Он кивал, не отрывал от нее взгляда, наконец поезд медленно тронулся, и она пошла в ногу с ним, постепенно прибавляя шаг, и все равно уже не поспевала.
Поезд давно исчез, растворился в сумраке раннего зимнего вечера, а она все стояла, не чувствуя, как леденеют колени и руки.
Потом, словно очнувшись, быстро пошла к метро.
А он еще долго стоял у окна под мерный и успокаивающий стук колес и думал о ней. О том, как отчаянна, смела и прекрасна его женщина. Как трогательно и беззащитно нежна и искренна. Как сложно все распутать и расставить по своим местам. Как труслив и осторожен он рядом с ней.
И еще о том, как он сильно ее любит.
Так, как, наверное, любить ему еще не доводилось. Во всей его долгой и весьма бурной мужской жизни. И еще – подарок это или беда?
Вот этого он никак не мог понять. Совсем. И от этого было немного страшно.
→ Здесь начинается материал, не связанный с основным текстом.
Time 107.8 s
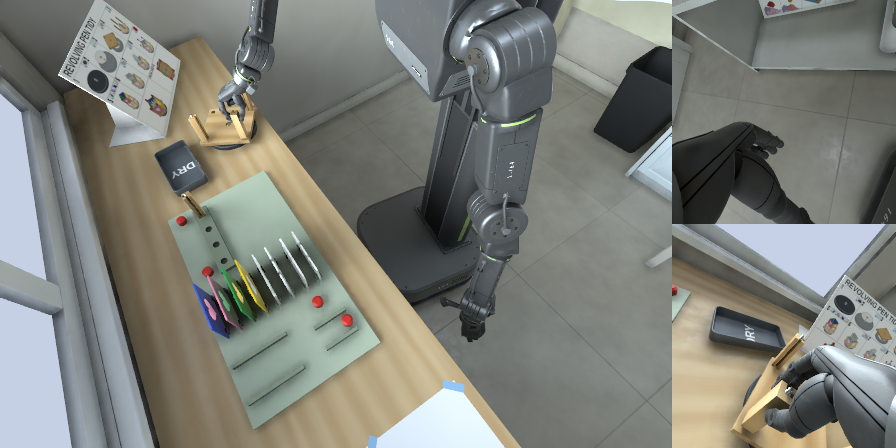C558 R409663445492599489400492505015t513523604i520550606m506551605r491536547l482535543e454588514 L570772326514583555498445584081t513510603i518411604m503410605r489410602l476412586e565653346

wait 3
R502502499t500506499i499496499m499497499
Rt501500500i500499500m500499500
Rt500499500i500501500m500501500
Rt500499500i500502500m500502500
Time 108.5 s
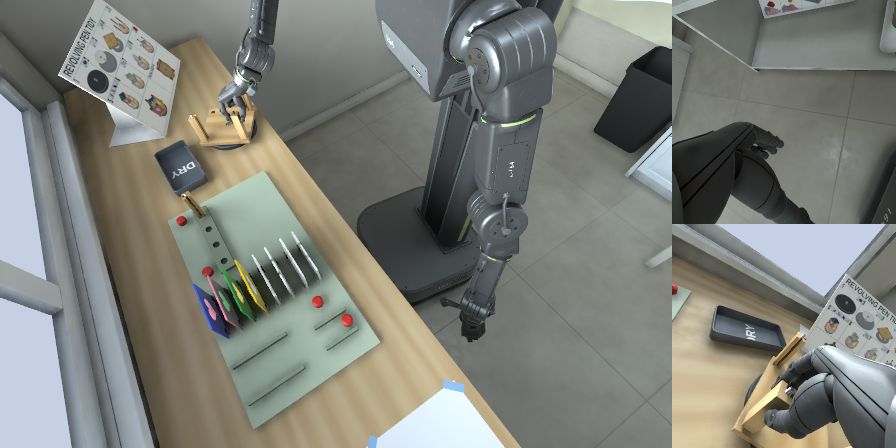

Теперь Нюта жила от письма до письма. Сговорились – писать он будет на Главпочтамт, до востребования. Два раза в неделю – ну, пожалуйста! Разве так сложно? Ты же, в конце концов, журналист! Что тебе стоит написать?
В обеденный перерыв она неслась на Кировскую. Всех девочек там уже знала в лицо. Таня – милая. Смешная. Конопатая. Если письма нет, взгляд сочувствующий и добрые слова утешения. Мила – красавица, но всегда делает вид, что видит ее впервые. Ольга Самойловна письма вручает с тяжелым вздохом: жизнь прожита, опыта много, а здесь – тайная любовь, сразу понятно. И женщина эта, которой пишут, всегда с воспаленными глазами, с таким ожиданием в глазах, что пожалеть ее, милую, только пожалеть, посочувствовать.
Письма Нюта читала тут же, не выходя из Главпочтамта, присев на деревянную скамью. И запах сургуча, разносившийся по зданию, был приятнее самого сладкого запаха цветов.
Она перечитывала письмо по нескольку раз, потом клала его на дно сумочки, на улице сумочку открывала снова и пальцами ощупывала драгоценную ношу.
А дома складывала их в коробку из-под польских туфель. Сверху лежали лоскутки, тесьма, бельевая резинка. Место, куда никто и никогда не заглянет.
По ночам, заглянув в комнату мужа и убедившись, что он крепко спит, она доставала свои сокровища и читала их снова с фонариком под одеялом. Как глупая, впервые влюбившаяся старшеклассница. Впрочем, впервые влюбившаяся – это ведь правда…
Такая вот конспирация. Смешно. Зато после этого так хорошо спалось! Просто дивно спалось после этого.
Письма… Все его письма были такими светлыми, такими прекрасными, такими остроумными, трогательными и часто наивными, что она, перечитывая их в десятый и тридцатый раз, ощущала себя самой счастливой на свете. И ерунда, что он немолод, нездоров и так далеко от нее. Теперь она не ощущала своего одиночества. Ведь все эти годы, находясь рядом, только руку протяни, с молодым, здоровым и остроумным человеком, она задыхалась от тоски, чувствуя их отдаленность друг от друга, их чужеродность, нежелание быть вместе в горе и в радости, отсутствие потребности – физической и духовной – друг в друге. Словно кто-то обрек их на муку совместного существования, одинаково тягостного – и для нее, и для него.